Cinéma et Psychanalyse

Les Liaisons dangereuses[1] de S. Frears ouvrira notre cycle intitulé « Douleur d’aimer ». Ce film est une adaptation du roman éponyme épistolaire de P. C. de Laclos[2], cette adaptation ne peut respecter à la lettre la forme épistolaire du roman, par contre il y est encore bien question d’amour. 
J. Lacan nous a laissé des formules sur l’amour qui ne s’apprivoisent pas facilement mais qui questionnent assurément. En voici deux pour nous aiguillonner : « L’amour c’est donner ce qu’on n’a pas à quelqu’un qui n’en veut pas[3] » et « seul l’amour permet à la jouissance de condescendre au désir[4] ».

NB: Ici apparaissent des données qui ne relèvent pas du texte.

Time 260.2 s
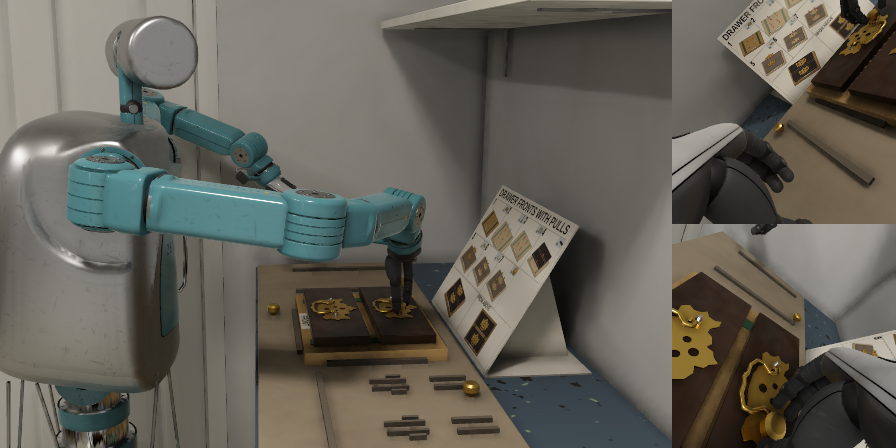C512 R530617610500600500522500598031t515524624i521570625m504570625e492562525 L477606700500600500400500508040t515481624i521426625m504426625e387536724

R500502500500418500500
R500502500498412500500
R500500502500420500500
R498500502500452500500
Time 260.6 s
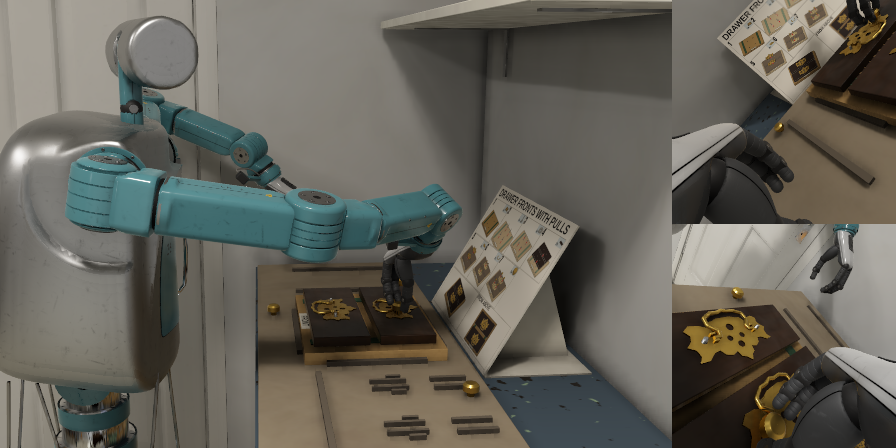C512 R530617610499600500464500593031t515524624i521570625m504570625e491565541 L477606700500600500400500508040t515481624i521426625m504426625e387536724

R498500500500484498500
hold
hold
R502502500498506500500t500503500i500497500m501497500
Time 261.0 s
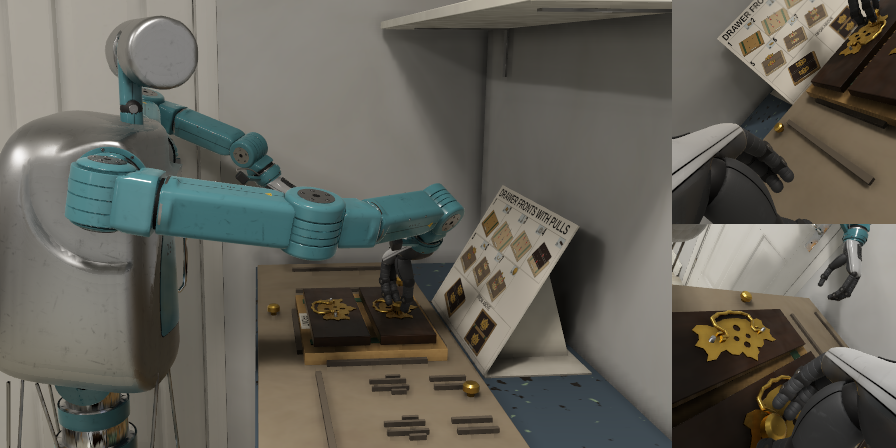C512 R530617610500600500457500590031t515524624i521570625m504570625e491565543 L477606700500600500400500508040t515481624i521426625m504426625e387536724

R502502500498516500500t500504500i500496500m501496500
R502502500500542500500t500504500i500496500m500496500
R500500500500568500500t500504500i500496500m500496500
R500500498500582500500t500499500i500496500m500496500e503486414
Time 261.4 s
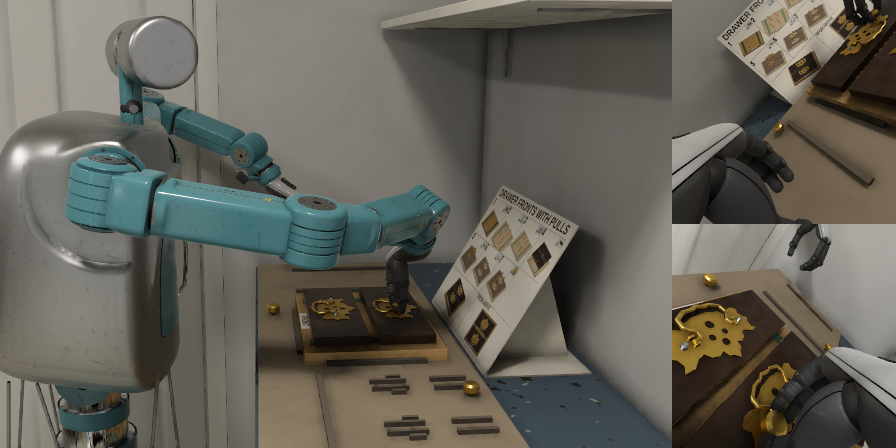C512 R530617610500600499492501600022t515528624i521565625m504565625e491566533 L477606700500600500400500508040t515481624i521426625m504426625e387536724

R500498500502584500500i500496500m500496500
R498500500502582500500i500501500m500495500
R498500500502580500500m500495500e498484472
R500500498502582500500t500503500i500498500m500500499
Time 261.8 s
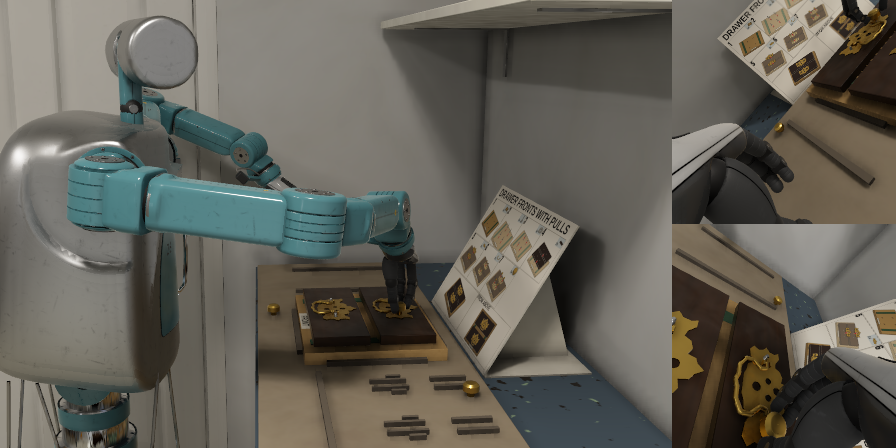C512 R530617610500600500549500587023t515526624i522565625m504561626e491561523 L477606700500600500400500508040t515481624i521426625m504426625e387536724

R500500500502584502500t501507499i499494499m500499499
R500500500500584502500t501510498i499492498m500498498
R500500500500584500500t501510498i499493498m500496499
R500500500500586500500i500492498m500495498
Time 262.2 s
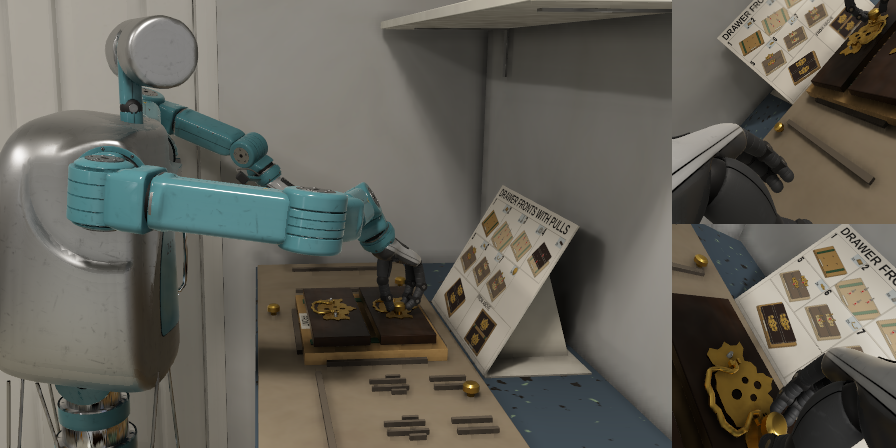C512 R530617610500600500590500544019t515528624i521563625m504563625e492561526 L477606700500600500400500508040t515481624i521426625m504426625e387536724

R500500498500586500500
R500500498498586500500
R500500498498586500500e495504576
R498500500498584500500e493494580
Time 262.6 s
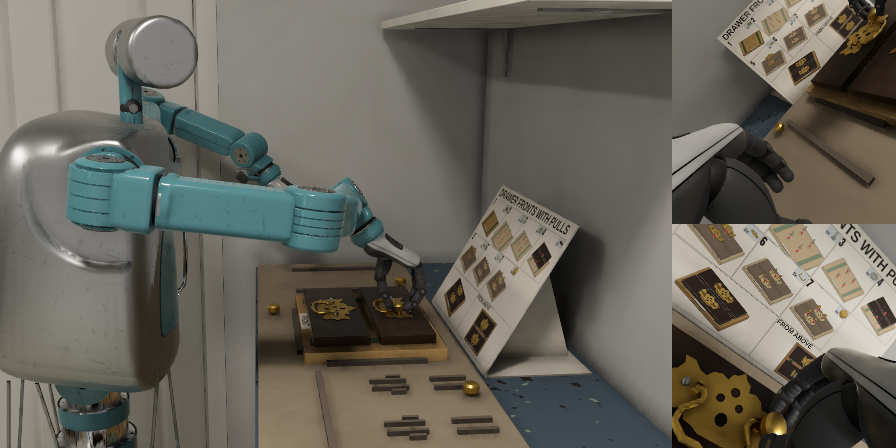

Quel intérêt y a-t-il à nous y référer ? L’amour et son pendant qu’est la haine font la trame des Liaisons dangereuses. Cinq personnages majeurs sont au cœur de cette intrigue. S’agissant d’intrigue, la Marquise de Merteuil est celle qui semble tirer toutes les ficelles. Elle n’a qu’une idée en tête : se venger. Rien ne la fera reculer. Elle n’engage pas son manque, elle commande mais elle est également commandée par sa jouissance, pour le pire. Elle considère l’autre comme une marionnette qu’elle doit manipuler, afin de se protéger. À commencer par le Vicomte de Valmont un de ses anciens amants, néanmoins ami, grand libertin qui se met en tête de conquérir la Présidente de Tourvel, une femme mariée qui se réfugie dans la bigoterie pour se défendre de l’amour, qu’elle craint, tout en espérant secrètement le rencontrer. Car, à l’exception de la Marquise de Merteuil, tous espèrent que grâce à l’amour ils pourront être heureux. Il est donc question d’être. Mais, il y a un pas à faire, un risque à prendre. Il faut en effet engager son être, son manque, céder une part de sa jouissance (vengeance, bigoterie, jouissance sexuelle, consentir à se laisser conquérir) et il faut que l’autre fasse de même. Le Chevalier Danceny et Cécile de Volanges montrent la voie. Comme dans la chanson Play the Game[5] (of love) les personnages sont invités à jouer le jeu, à parier sur l’amour et, par-dessus tout, à ne pas trahir leur désir. Comme dans toute partie, on peut gagner ou perdre et au jeu de l’amour, on le sait, on peut perdre gros. Si tel est le cas, peut-on s’en remettre ? Alors, question sous-jacente à notre thème « Douleur d’aimer », comment la psychanalyse agit-elle pour dépasser cette souffrance ?
Après la projection nous aurons le plaisir de discuter avec notre invitée Céline Poblome-Aulit, psychanalyste, membre de l’École de la Cause Freudienne. 
 
Grégory Leduc 
 
[1] Stephen Frears, Dangerous Laisons, Warner Bros. Entertainment, 1988.
[2] P. C. de Laclos, Les liaisons dangereuses, Durand-Neveu, 1782.
[3] Lacan J., Séminaire XIII, L’objet de la psychanalyse, inédit, séance du 17/03/75. 
[4] Lacan J., Le Séminaire, livre x, L’angoisse, Paris, Le Seuil, 2004, p. 209.
[5] Queen, Play the Game, The Game, EMI, 1980.